Durant l'été 1959, il est, avec Franz Fanon, Omar Oussedik, Abderrazak Chentouf, Lamine Khene, Messaoud Ait Chaalal,  membre de la commission chargée de préparer le projet de programme qui sera soumis au niveau C.N.R.A. issu de la réunion des « Dix » (juillet-décembre 1959). Avec Ahmed Boumendjel, il représente le G.P.R.A. aux pourparlers de Melun (15-19 juin 1960). Il participe aux différentes phases des négociations qui aboutissent aux accords d'Evian(1961-1962).

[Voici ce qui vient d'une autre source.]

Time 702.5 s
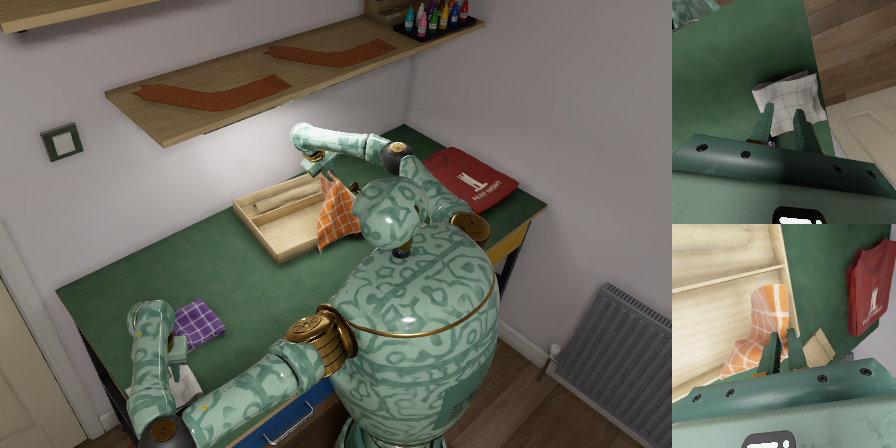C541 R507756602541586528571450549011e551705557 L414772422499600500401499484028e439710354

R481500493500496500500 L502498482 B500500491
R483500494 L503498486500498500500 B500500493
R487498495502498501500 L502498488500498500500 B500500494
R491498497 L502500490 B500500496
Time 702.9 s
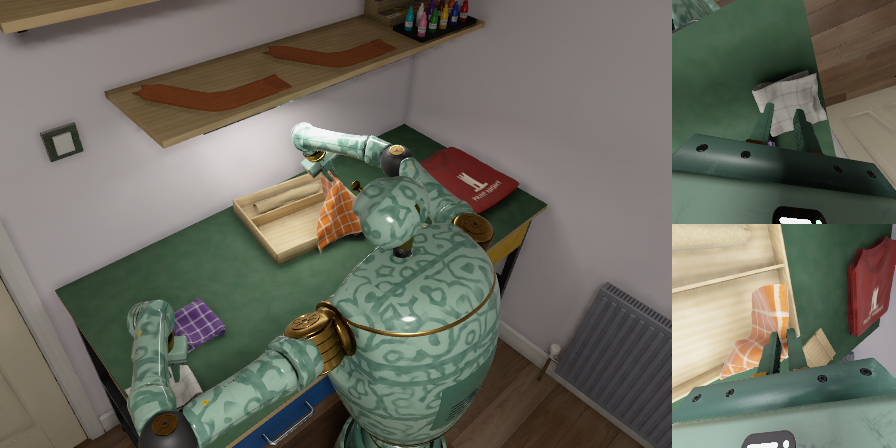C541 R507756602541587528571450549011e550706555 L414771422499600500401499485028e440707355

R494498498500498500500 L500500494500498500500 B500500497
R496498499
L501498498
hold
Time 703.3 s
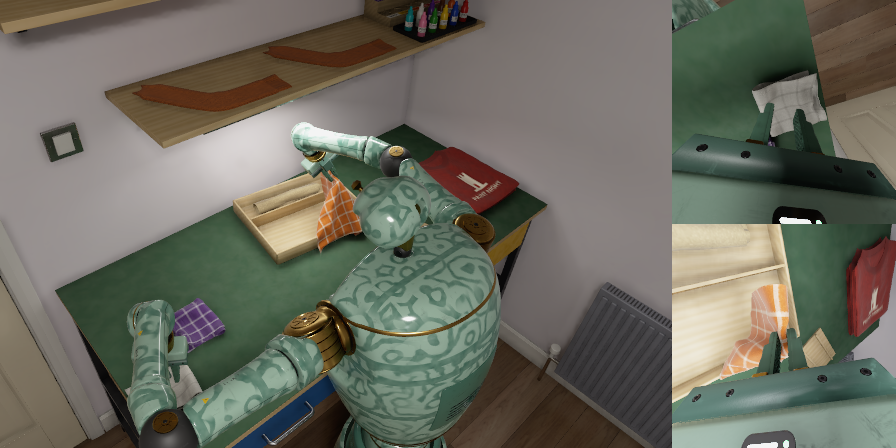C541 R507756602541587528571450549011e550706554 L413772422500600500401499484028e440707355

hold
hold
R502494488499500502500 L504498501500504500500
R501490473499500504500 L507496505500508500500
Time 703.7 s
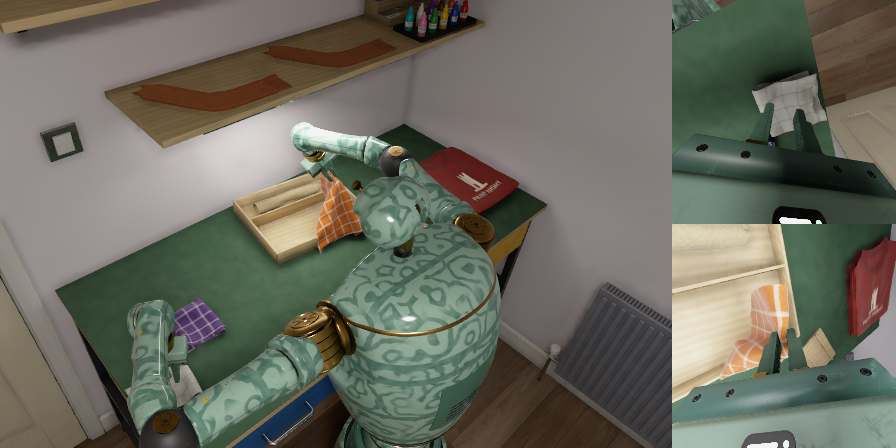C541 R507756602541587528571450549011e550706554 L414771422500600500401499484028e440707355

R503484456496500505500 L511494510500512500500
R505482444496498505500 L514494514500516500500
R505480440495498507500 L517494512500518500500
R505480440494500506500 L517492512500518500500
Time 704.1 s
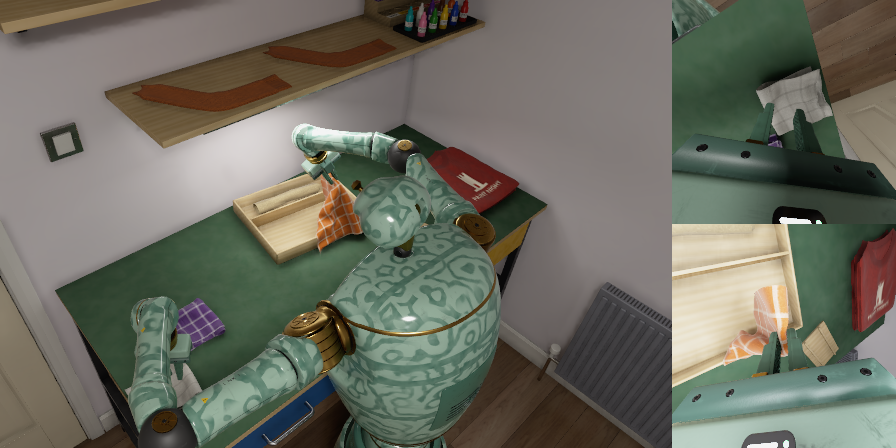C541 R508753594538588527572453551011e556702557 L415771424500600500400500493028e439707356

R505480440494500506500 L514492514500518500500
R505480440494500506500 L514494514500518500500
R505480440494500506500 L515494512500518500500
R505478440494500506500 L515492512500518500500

Quelques jours avant la tenue de la derniere session du C.N.R.A.(27 mai-7 juin 1962 a tripoli), il fait partie de la commission chargée d'élaborer un programme pour l'apres-indépendance. Composée d'Ait Ahmed, Yazid, Benyahia, Lachraf, Malek, Harbi, Temmam, et présidée par Ben Bella, cette commission met au point un texte qui, adopté a l'unanimité par le C.N.R.A.,devien ce qu'on appelle le « programme de Tripoli ». Plusieurs fois ministre apres l'indépendance.

Il fut marginalisé pendant la période 1962 - 1965 : En date du 20 Décembre 1962, est né le premier Etat Algérien présidé par Monsieur Ahmed Ben Bella, est Mohamed Seddik Benyahia ne faisait pas partie.

- Ambassadeur a Moscou (1965 - 1967) ;
- Ministre de l'information (1967 - 1970) ;

- Durant quatre ans (1967 - 1970), il occupe le poste de ministre de l'information et de la culture, remplaçant M. Bachir BOUMAAZA. Il organise, a ce titre, le 1er festival culturel panafricain a Alger.

 
 

- Ministre de l'Enseignement Supérieur (1970 - 1976) ;
- Ministre des Finances (1976 - 1978) ;
- Ministre des Affaires Etrangeres (1978 -1982).
- Il échappe a la mort dans un accident d'avion, le 30 Mai 1981, a Bamako. Mais, 
il ne lui échappera pas ainsi que toute la délegation une année apres dans un accident d'avion sur les frontieres Turko-iranienne, le 03 Mai 1982.